Well, maybe I’ve been unclear about that, but having tuesday and wednesday off instead of saturday and sunday wouldn’t bother me a bit.
And it wouldn’t bother me to have the days float week to week either, Nor would it bother me to not get a weekend, every now and then, when business is strong.
But, a day or two off each week (to do laundry, shop for groceries, mow the lawn, etc) is what living is all about, yanno?
And the way everyone makes it sound , it would be 10/8/18/8… for 3-4 weeks solid, followed by aperiod where the phone just doesn’t ring…And I’m not sure i can be that flexible.
The guy running the hiring session said it was typically 5 years to get off the extra board, and into some routine.
Gates, don’t sweat it!
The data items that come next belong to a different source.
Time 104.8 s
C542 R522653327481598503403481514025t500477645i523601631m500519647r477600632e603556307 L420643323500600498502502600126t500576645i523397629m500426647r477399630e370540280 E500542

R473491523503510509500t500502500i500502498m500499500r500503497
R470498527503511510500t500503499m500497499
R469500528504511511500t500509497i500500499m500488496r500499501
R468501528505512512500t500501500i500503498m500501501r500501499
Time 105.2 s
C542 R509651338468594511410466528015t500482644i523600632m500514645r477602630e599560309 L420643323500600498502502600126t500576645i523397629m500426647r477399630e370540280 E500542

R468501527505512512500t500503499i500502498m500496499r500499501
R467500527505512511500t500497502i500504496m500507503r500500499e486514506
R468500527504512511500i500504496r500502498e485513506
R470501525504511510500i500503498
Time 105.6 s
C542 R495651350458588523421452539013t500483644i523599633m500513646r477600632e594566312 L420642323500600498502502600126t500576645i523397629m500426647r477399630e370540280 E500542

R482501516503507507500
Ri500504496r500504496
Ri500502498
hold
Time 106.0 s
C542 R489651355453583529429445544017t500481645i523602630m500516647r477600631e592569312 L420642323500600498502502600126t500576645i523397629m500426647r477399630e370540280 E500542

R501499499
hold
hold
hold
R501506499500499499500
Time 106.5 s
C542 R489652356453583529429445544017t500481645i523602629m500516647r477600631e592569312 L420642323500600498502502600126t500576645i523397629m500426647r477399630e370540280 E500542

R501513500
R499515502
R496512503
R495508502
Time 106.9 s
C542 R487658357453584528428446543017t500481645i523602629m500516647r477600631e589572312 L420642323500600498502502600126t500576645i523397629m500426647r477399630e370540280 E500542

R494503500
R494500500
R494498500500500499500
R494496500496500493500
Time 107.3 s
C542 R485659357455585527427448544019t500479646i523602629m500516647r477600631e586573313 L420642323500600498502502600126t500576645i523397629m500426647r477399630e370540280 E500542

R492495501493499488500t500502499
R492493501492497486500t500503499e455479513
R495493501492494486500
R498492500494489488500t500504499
There are options. Don’t burn any bridges at yer ole job. If it sucks go back. The RR blows at first, then it still blows, but, you will work it out and find time. You figure it out…trust me. I wouldn’t be so worried about my schedule as much as if I would be able to hold and what I would be able to hold over the winter. As far as turnin’ and burnin’ you will get to the point that you become a little greedy and want to turn. We have an option on the computer at work (remote too) to see what kinda pay we have accumulated for the half. When you see that little number start growing, you don’t wanna stop. Pretty soon at the end of the half, you’ll want to get called on duty before 00:00 to get one more ticket on that half. You don’t wanna make a habit of it (don’t know what N.S. attendance policy is like), you can layoff. If you are on a guarenteed board, it will affect your guarentee. I say screw it…go for it! If you are gonna take the plunge, do it now and get your seniority established. It’s all we got out here.
Thanks for the positive thoughts,…yeah, I can be greedy too, so that is a definite UP side… [:)]
And, working a train could be a fun job .
i think they got some kind of agreement with the employees here locally where they pay you by the trip and not by the hour, which sounds “dangerous”… like I could be spending an extra 4 hours/day sitting in clogged sidings not getting paid for it. Cause I’m sure the “trip pay” is factored on a 8 hour shift, and if you spend 12 that’s just tough for you,…which…again is one of those things that wouldn’t be unmanageable in limited doses, but as soon as it became a regular bit, it would get annoying.